Joshua Fox

Frankston Blues
- Position: Forward
- League: NBL1 South

Personal information
- Born: 2 April 1994 (age 32) Suva, Fiji
- Listed height: 6 ft 6 in (1.98 m)
- Listed weight: 209 lb (95 kg)

Career information
- High school: Sacred Heart Cathedral Preparatory (San Francisco, California)
- College: UC Riverside (2012–2013); CC of San Francisco (2013–2014); UC Davis (2014–2016);
- NBA draft: 2016: undrafted
- Playing career: 2016–present

Career history
- 2016: Cheshire Phoenix
- 2017: Hawke's Bay Hawks
- 2018–2019: Ballarat Miners
- 2020–present: Frankston Blues

Career highlights
- Second-team All-Big West (2016); Big West Sixth Man of the Year (2015); All-Big West Honorable Mention (2015);

= Joshua Fox =

Fijian basketball player

Joshua Robert George Fox (born 2 April 1994) is a Fijian professional basketball player for the Frankston Blues of the NBL1 South.

==Early life==
Fox was born in Suva, Fiji. As a youth, he moved to the United States, where his family settled down in California. They first lived in Los Angeles before moving north to Daly City. Fox attended Sacred Heart Cathedral Preparatory in San Francisco and led the Fightin' Irish to four straight Central Coast Section titles. He earned second team all-league honors as a junior, before receiving first team all-league, all-metro and San Francisco Player of the Year accolades as a senior.

==College career==
As a freshman at UC Riverside in 2012–13, Fox led the Highlanders in scoring on seven occasions and finished as his team's leading rebounder in 14 games. In 28 games, he averaged 9.3 points, 6.5 rebounds and 1.3 assists per game.
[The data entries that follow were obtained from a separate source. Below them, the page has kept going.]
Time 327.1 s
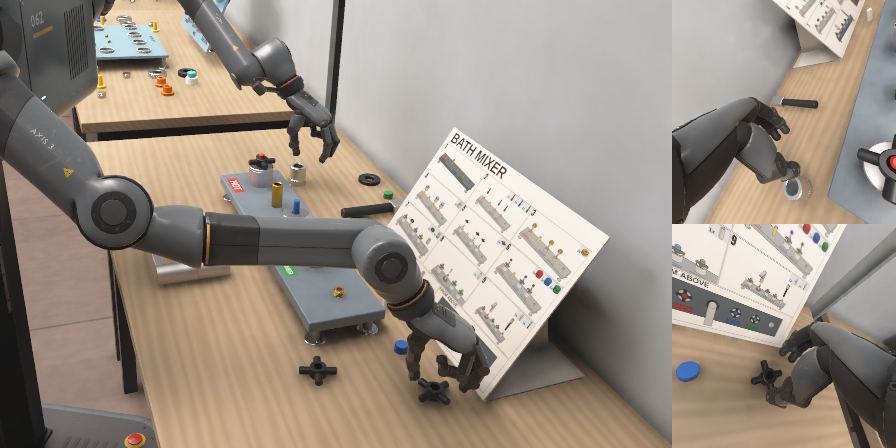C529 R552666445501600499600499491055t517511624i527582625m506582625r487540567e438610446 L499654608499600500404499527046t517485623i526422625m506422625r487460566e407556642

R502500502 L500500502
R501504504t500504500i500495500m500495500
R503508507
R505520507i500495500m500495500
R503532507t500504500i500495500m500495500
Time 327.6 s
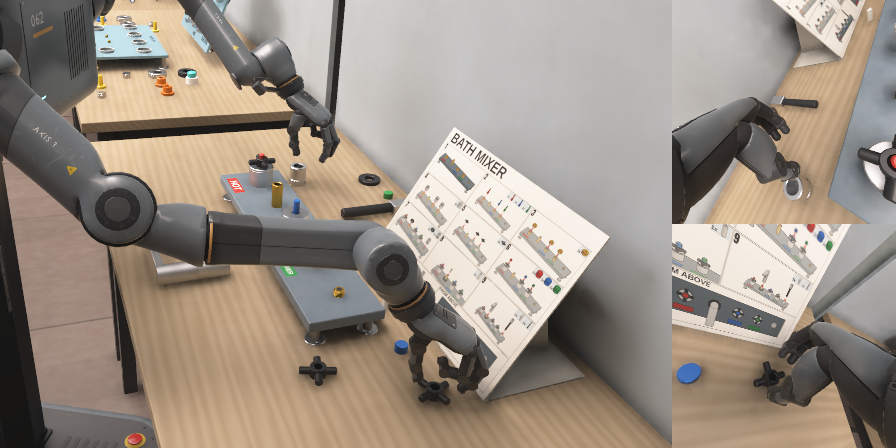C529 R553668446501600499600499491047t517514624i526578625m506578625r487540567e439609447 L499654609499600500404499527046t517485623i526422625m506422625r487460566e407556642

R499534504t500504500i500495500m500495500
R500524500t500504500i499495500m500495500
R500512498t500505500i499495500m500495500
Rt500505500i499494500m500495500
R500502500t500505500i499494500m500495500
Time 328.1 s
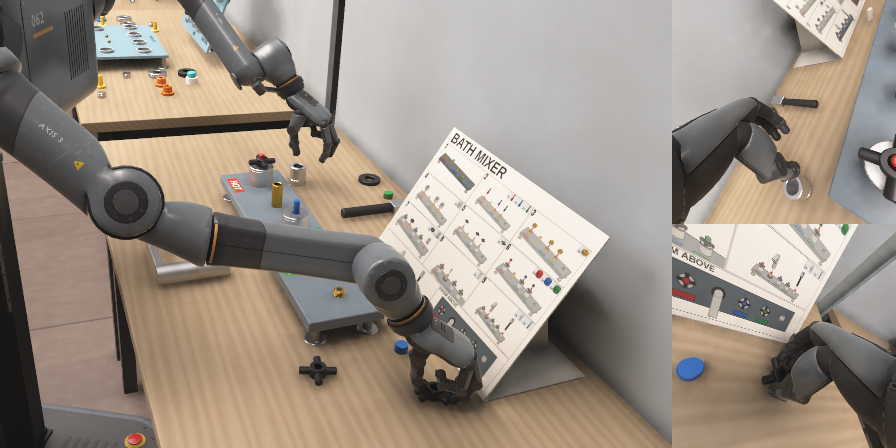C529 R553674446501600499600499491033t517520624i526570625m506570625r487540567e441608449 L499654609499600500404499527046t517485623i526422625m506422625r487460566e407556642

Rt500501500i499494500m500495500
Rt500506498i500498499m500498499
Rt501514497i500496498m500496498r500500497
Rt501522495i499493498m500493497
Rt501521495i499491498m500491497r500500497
For his sophomore season, Fox transferred to the City College of San Francisco. In 2013–14, he led City College to a regional championship. His Rams squad was ranked No. 1 in the California Community College Athletic Association's poll throughout the season. CCSF won 28 games in a row during the 2013–14 season. Fox averaged 9.0 points and 5.0 rebounds per game, and shot .466 from the floor and .372 from three-point range.
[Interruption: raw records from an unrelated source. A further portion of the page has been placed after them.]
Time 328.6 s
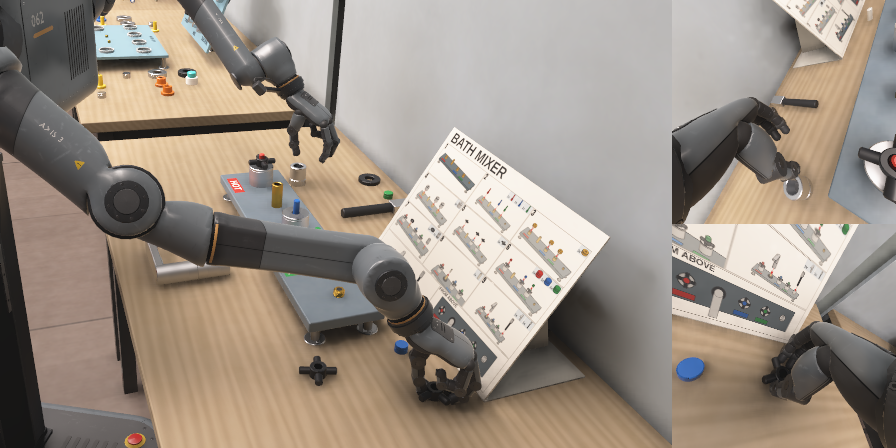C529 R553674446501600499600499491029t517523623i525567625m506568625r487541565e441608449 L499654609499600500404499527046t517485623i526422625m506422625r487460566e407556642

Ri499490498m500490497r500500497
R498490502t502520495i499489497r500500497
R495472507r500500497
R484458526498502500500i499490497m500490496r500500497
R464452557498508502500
In April 2014, Fox signed a National Letter of Intent to play for UC Davis.

As a junior with the Aggies in 2014–15, Fox earned Big West Sixth Man of the Year honors and was named an All-Big West Honorable Mention selection. He became UC Davis' first-ever Sixth Man of the Year award winner. On 17 January 2015, he came off the bench to score 20 of the Aggies' 37 bench points, on 8 of 11 shooting and was 4 for 7 at the stripe against Cal State Fullerton. In 32 games, he averaged 9.0 points, 4.3 rebounds and 1.1 assists per game.
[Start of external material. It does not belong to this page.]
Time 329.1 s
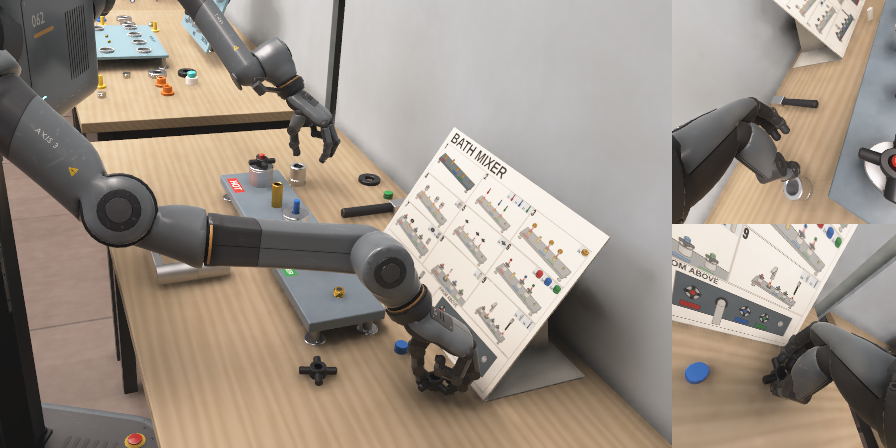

As a senior with the Aggies in 2015–16, Fox averaged a team-high 14.9 points and 6.8 rebounds per game and led all Aggies with his .514 field goal percentage. When the 2016–17 season ended, Fox held top marks in five different Big West statistical categories. Fox's .544 career field goal percentage and 703 career points are the second-highest figures recorded by a two-year player in the program's Division I era. He was subsequently named second-team All-Big West.

==Professional career==
In September 2016, Fox signed with the Cheshire Phoenix of the British Basketball League for the 2016–17 season. However, he appeared in just seven games for Cheshire before leaving the team in November 2016.

Upon leaving Cheshire, Fox moved to New Zealand and joined the Hawke's Bay Hawks for the 2017 NBL season. He appeared in all 18 games for the 4–14 Hawks, averaging 12.5 points, 4.7 rebounds and 2.0 assists per game.

In December 2017, Fox signed with the Ballarat Miners for the 2018 SEABL season. He returned to the Miners for the 2019 NBL1 season.

In December 2019, Fox signed with the Frankston Blues for the 2020 NBL1 South season.

==National team career==
In 2015, Fox helped the Fijian national team win silver at the Pacific Games. In 2023, Fox was a top performer, leading the Fijians to a gold medal finish over Guam at the Pacific Games. In 36 minutes, he finished with 9 points on 4 of 8 shooting, 10 rebounds, and 2 assists. For the 2023 Pacific Games, he averaged a double-double with 14.6 points and 11.4 rebounds.

==Personal==
Fox is one of four children to Elizabeth Fox. Joyce, Conrad and Emelita are his siblings.